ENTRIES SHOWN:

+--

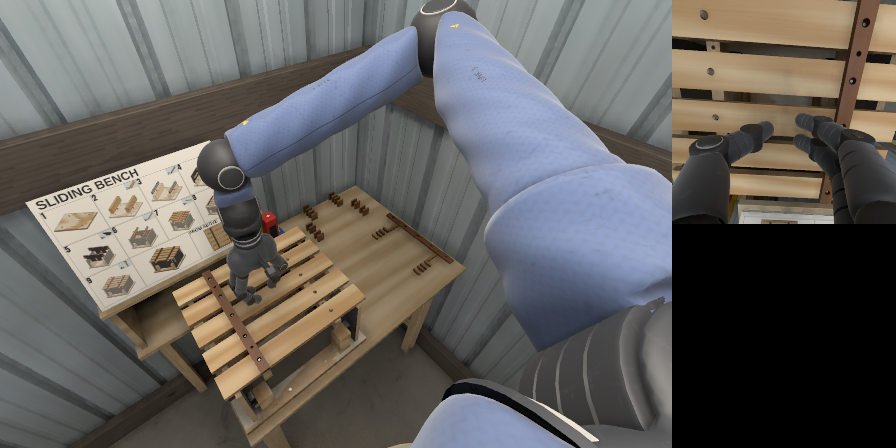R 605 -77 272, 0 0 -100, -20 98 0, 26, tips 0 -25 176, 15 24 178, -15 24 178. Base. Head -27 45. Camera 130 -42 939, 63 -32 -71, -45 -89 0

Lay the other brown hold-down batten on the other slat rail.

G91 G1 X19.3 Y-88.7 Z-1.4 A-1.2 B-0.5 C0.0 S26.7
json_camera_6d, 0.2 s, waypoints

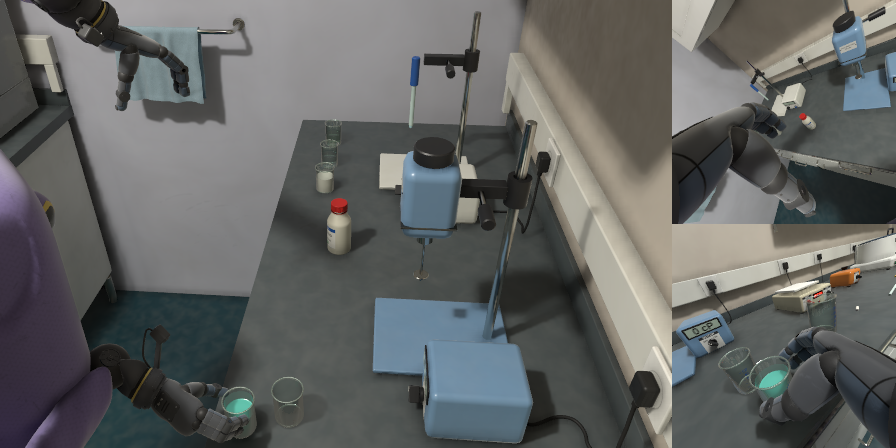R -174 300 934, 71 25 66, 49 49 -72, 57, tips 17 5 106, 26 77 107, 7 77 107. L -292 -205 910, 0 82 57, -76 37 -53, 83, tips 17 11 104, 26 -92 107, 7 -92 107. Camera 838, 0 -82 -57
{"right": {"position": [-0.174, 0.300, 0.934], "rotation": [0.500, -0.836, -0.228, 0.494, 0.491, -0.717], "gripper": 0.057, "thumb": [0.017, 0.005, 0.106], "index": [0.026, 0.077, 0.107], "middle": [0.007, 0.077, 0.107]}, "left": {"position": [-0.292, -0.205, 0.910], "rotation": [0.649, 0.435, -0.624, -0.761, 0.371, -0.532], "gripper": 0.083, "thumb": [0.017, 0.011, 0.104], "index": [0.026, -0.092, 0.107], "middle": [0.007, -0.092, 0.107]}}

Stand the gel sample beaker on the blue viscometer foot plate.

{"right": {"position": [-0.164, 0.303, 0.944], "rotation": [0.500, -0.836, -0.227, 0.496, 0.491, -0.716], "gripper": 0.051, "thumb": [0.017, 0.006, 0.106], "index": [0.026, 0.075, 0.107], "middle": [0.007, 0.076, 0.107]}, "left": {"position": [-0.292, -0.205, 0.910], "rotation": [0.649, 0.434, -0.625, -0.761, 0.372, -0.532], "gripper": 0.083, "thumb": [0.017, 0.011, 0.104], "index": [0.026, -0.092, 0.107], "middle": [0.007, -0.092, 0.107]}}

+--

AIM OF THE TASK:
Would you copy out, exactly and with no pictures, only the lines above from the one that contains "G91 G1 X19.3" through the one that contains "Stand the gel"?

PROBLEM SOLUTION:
G91 G1 X19.3 Y-88.7 Z-1.4 A-1.2 B-0.5 C0.0 S26.7
json_camera_6d, 0.2 s, waypoints

R -174 300 934, 71 25 66, 49 49 -72, 57, tips 17 5 106, 26 77 107, 7 77 107. L -292 -205 910, 0 82 57, -76 37 -53, 83, tips 17 11 104, 26 -92 107, 7 -92 107. Camera 838, 0 -82 -57
{"right": {"position": [-0.174, 0.300, 0.934], "rotation": [0.500, -0.836, -0.228, 0.494, 0.491, -0.717], "gripper": 0.057, "thumb": [0.017, 0.005, 0.106], "index": [0.026, 0.077, 0.107], "middle": [0.007, 0.077, 0.107]}, "left": {"position": [-0.292, -0.205, 0.910], "rotation": [0.649, 0.435, -0.624, -0.761, 0.371, -0.532], "gripper": 0.083, "thumb": [0.017, 0.011, 0.104], "index": [0.026, -0.092, 0.107], "middle": [0.007, -0.092, 0.107]}}

Stand the gel sample beaker on the blue viscometer foot plate.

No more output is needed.